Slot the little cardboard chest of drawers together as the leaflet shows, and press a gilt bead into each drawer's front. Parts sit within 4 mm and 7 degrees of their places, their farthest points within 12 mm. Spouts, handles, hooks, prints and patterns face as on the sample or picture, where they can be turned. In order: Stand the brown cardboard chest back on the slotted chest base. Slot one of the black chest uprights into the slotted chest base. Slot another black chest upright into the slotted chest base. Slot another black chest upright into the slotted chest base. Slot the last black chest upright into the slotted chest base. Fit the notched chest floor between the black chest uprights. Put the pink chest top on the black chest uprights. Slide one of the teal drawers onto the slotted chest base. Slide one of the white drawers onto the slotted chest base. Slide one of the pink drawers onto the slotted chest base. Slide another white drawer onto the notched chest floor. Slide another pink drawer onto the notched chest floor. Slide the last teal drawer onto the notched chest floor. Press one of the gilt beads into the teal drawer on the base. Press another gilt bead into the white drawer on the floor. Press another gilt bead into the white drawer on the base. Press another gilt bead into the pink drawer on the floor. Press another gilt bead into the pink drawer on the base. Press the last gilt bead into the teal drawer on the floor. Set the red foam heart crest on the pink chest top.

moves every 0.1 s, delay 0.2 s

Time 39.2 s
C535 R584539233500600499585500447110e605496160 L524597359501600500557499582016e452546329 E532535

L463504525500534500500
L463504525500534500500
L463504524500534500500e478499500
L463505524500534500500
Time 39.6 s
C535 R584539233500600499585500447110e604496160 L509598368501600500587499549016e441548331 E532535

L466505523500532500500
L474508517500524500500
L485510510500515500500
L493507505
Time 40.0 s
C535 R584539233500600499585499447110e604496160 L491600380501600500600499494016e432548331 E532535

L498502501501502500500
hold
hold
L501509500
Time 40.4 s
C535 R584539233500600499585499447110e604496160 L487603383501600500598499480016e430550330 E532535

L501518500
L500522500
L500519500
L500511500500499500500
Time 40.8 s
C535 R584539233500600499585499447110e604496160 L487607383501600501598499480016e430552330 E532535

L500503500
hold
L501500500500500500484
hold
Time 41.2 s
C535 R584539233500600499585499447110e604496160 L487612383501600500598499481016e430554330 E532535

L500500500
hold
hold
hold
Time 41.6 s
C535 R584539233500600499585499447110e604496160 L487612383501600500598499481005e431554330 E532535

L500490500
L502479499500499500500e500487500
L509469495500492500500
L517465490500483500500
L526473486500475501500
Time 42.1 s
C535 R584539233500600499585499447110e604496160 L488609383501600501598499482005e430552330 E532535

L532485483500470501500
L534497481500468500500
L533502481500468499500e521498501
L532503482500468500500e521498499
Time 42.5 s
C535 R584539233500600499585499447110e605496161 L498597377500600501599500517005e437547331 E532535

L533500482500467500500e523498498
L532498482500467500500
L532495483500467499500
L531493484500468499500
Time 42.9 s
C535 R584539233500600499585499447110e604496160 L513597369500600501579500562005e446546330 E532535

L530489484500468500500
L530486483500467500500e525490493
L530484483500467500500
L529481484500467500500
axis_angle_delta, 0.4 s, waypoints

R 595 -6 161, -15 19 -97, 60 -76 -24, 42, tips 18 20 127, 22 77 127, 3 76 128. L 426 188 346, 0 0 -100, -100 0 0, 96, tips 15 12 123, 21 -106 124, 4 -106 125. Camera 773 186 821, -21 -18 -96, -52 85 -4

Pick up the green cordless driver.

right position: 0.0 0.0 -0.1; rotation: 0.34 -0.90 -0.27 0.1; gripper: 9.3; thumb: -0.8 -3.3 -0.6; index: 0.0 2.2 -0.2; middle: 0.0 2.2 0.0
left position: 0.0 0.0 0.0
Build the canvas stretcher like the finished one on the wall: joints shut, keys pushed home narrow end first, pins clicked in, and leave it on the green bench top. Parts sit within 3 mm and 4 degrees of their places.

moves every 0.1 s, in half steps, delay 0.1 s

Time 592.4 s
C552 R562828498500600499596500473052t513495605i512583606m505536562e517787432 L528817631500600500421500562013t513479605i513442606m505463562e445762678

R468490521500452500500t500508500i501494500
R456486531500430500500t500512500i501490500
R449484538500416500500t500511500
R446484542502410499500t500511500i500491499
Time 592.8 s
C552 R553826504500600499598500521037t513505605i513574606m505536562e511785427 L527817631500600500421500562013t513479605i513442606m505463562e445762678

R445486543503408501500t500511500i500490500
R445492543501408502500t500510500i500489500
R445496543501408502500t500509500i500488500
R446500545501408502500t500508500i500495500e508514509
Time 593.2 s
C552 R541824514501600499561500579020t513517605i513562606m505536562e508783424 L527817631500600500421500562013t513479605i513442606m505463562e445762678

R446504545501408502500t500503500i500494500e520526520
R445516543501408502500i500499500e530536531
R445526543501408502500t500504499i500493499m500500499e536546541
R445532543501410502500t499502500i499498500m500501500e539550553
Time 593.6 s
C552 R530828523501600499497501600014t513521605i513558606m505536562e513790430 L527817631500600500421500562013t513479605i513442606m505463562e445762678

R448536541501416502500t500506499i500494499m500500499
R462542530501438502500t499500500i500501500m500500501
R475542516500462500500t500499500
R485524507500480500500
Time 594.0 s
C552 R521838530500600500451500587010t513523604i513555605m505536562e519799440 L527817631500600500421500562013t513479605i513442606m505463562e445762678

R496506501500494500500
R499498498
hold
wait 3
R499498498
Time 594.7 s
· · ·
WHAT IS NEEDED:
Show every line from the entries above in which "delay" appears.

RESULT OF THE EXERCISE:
moves every 0.1 s, delay 0.2 s
moves every 0.1 s, in half steps, delay 0.1 s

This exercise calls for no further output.